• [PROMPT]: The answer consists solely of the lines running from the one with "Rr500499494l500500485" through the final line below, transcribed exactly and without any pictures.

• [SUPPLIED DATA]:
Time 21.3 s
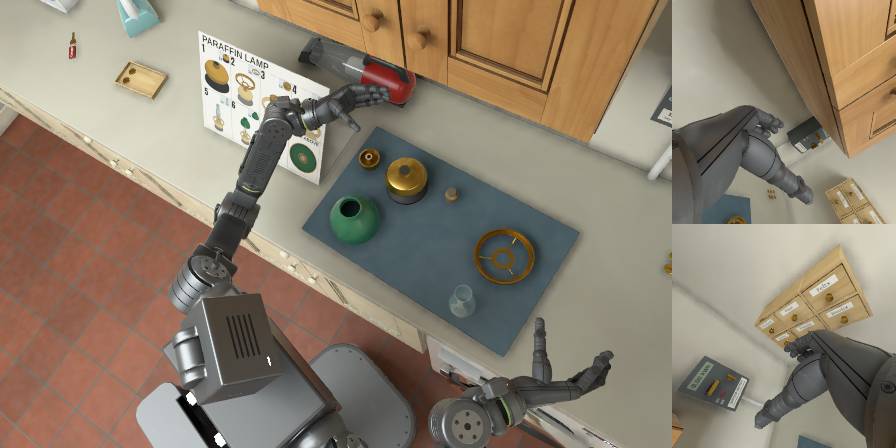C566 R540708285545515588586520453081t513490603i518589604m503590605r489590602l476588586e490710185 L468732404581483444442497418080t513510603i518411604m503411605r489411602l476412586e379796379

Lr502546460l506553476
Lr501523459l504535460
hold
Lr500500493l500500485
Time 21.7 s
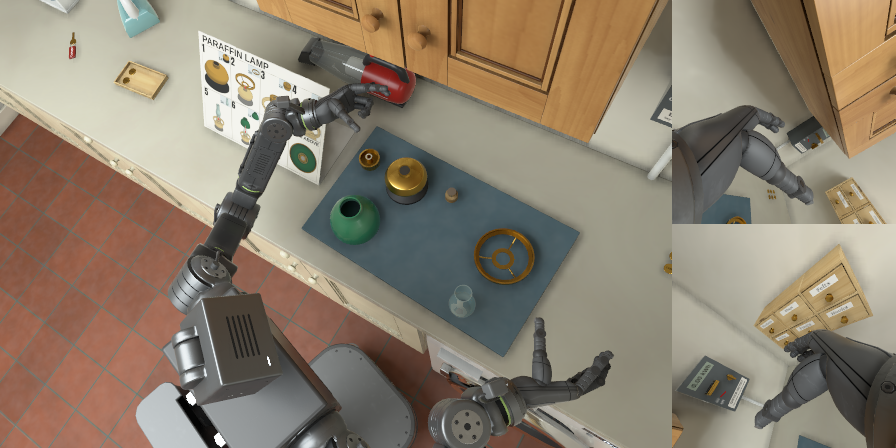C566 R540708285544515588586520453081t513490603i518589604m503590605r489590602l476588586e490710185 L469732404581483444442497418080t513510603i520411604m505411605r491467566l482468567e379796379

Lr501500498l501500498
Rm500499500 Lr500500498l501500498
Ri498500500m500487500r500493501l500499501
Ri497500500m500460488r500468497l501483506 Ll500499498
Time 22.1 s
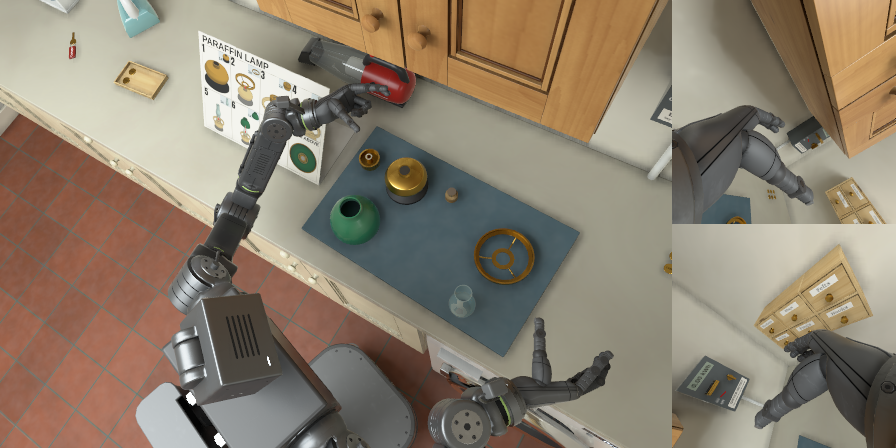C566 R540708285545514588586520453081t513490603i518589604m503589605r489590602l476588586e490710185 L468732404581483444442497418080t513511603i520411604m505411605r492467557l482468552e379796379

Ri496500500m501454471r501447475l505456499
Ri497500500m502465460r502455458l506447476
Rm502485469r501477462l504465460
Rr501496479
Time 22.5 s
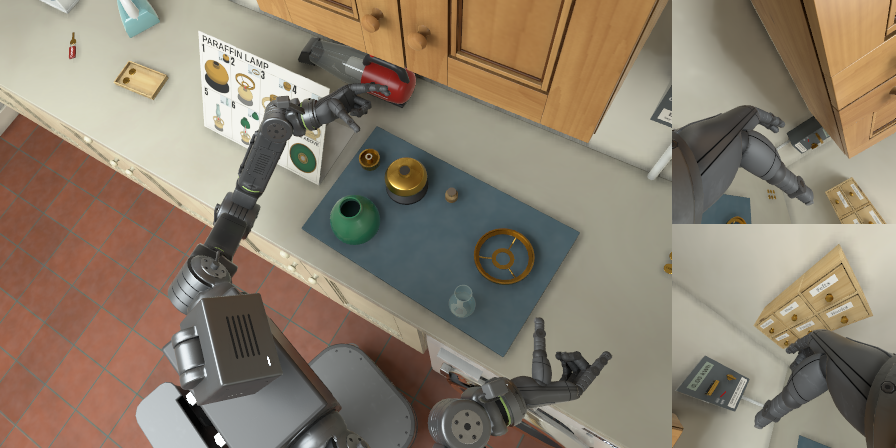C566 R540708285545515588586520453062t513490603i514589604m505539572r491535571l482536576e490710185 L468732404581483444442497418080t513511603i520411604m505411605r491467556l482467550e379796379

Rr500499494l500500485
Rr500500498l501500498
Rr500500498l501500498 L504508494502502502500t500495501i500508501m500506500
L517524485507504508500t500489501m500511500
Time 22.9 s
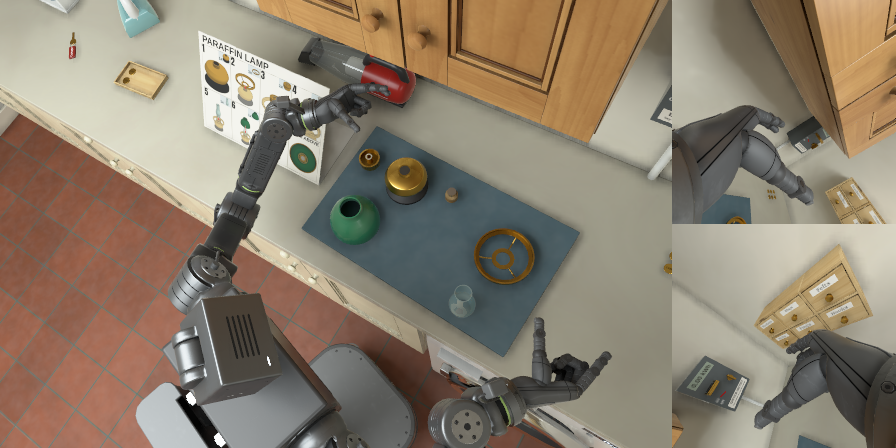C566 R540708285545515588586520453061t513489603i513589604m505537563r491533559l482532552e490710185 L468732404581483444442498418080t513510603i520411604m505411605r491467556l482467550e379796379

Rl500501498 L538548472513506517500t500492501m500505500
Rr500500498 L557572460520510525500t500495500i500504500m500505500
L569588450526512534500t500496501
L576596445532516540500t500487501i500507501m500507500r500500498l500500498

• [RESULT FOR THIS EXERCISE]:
Rr500499494l500500485
Rr500500498l501500498
Rr500500498l501500498 L504508494502502502500t500495501i500508501m500506500
L517524485507504508500t500489501m500511500
Time 22.9 s
C566 R540708285545515588586520453061t513489603i513589604m505537563r491533559l482532552e490710185 L468732404581483444442498418080t513510603i520411604m505411605r491467556l482467550e379796379

Rl500501498 L538548472513506517500t500492501m500505500
Rr500500498 L557572460520510525500t500495500i500504500m500505500
L569588450526512534500t500496501
L576596445532516540500t500487501i500507501m500507500r500500498l500500498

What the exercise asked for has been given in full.